Why Our Church Cancelled Christmas Eve Service

With Christmas falling on a Sunday this year, pastors and churches are deciding when and if the church will gather. This affects both the usual weekly Sunday gathering and the annual Christmas Eve service. With the internet, we can hear what other churches are doing. This is good because these are important matters to consider! But as is also customary with the internet, people’s responses to others often lack charity and grace, disparaging motives and impugning others’ character. At the risk of the latter, the former compels me to briefly explain why we have decided to cancel our annual Christmas Eve service this year and still have our regular, weekly Sunday morning service.


I believe the Lord’s Day takes priority over holidays like Christmas Day or Christmas Eve. Throughout history, most believers have believed that one day in seven is to be set apart for worship to God. Formerly on the last day of the week, this day shifted to the first day of the week for Christian believers after the resurrection of Christ and is called the Lord’s Day (Acts 20:7; 1 Cor. 16:1–2; Rev. 1:10). Whether you believe in a shift from Sabbath to Lord’s Day or that the Lord’s Day is the Christian Sabbath or simply that Christians should go to church on Sundays, you are building your conviction on the propositions, patterns, and precedent of Scripture. God has not only instituted how he is to be worshipped but when. This is why most churches meet on Sundays. This is also why we have admonishments not to forsake the gathering of our church together (Heb. 10:25).

If I’m faced with a choice, I’d rather relativize Christmas and elevate the Lord’s Day.

The holiday of Christmas is beautiful (I’m not a grinch, I promise). As a new believer, I remember breaking down in tears hearing familiar Christmas hymns. These songs that I mindlessly sang were suddenly imputed with such significance. I love that these songs play in stores and on the radio. I love celebrating with family and friends. Focusing on the birth of Christ is a win every day, but especially during Advent.

At the same time, we need to be honest. There is no Scriptural warrant to observe any day(s) as Christ’s birthday. It’s not wrong to emphasize or revel in Jesus’s birth any day, so of course, it’s not a sin to do in December. Also, unlike Good Friday and Resurrection Sunday, we don’t know the exact day Jesus was born. Therefore, while it’s undoubtedly profitable to set aside time to emphasize Christ’s birth (anytime, but especially at Christmas), we need to put these meetings in their proper place. They are gatherings we have the freedom to have as believers—they are lawful and profitable. However, unlike the Christians gathering on the Lord’s Day, there are no Scriptural propositions, patterns, or precedents for holiday meetings. I don’t mean to diminish them, but I do mean to relativize them. The Lord’s Day gathering of God’s people should be prioritized, and nothing else the church does should compete with it.

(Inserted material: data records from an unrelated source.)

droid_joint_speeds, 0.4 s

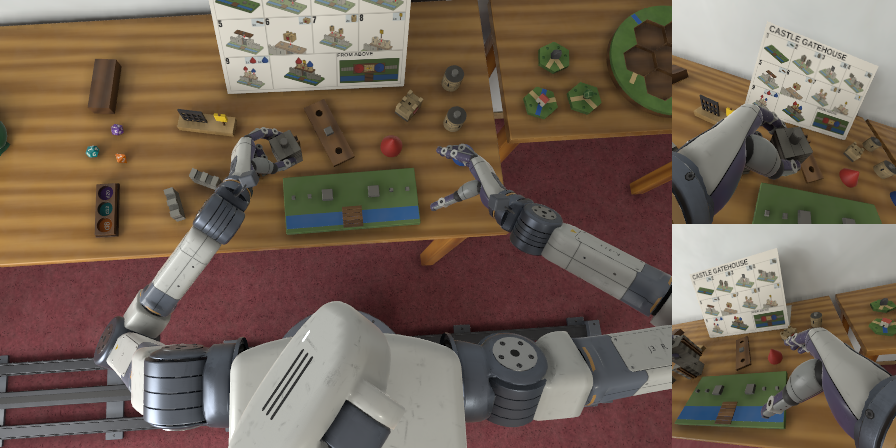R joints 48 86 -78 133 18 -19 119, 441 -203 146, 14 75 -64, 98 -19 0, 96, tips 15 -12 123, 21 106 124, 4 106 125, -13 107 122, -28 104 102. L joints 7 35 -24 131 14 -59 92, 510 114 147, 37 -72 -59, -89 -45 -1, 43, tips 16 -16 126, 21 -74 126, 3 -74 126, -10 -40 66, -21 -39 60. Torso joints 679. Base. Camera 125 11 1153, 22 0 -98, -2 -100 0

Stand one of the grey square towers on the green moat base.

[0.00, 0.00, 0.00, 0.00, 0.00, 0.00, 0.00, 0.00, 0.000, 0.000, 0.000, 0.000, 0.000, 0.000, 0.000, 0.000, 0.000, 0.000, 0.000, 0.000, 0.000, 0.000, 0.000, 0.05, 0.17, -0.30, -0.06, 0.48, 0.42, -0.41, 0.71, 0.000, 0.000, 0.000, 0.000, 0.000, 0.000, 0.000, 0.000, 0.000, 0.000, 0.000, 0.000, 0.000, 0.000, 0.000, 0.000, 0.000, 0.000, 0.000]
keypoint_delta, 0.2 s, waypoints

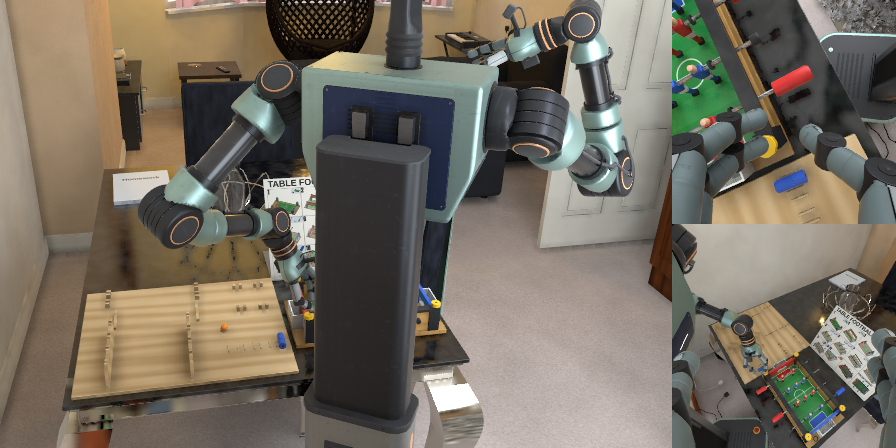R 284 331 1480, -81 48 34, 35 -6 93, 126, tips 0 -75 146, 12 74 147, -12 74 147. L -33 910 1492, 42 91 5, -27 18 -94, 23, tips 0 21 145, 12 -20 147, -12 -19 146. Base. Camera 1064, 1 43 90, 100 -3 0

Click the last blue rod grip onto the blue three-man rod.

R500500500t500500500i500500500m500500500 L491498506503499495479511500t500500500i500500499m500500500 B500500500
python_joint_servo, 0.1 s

The Lord’s Day gathering of God’s people should be prioritized and nothing else the church does should compete with it.


I live and pastor in Watertown, Mass, a town bordering Boston. There aren’t a lot of Christians here. The desire to go to church–even on holidays–likely exited with the last generation. We can’t just put out a sign and expect a bunch of people to come (either on Christmas Eve or Day). Also, we don’t have a large church; many of our members are traveling over the Christmas break. But there’s one factor that allows us some flexibility: we have our own church building. This allows us some flexibility on what we can do. I’m sensitive to my friends’ concerns who are planting churches, and their landlord won’t permit them to use the space on Sunday. That presents several logistical challenges. In our context, with several challenges and some flexibility, we believe that it’s consistent with our convictions and best for our church family not to have a Christmas Eve Service and encourage everyone to come on the Lord’s Day.


Everything we do communicates our priorities. As a pastor, I want to communicate what I believe to be God’s priorities. I think this comes from a place of conviction rather than convenience. If I’m faced with a choice, I’d rather relativize Christmas and elevate the Lord’s Day. I also realize that the elders of every church have to make their own decisions for their congregation. Different people face different circumstances. But in the end, we need to do our best (2 Tim. 2:15) because we will all give an account to God for how we’ve led Christ’s flock (1 Pet. 5:1–3).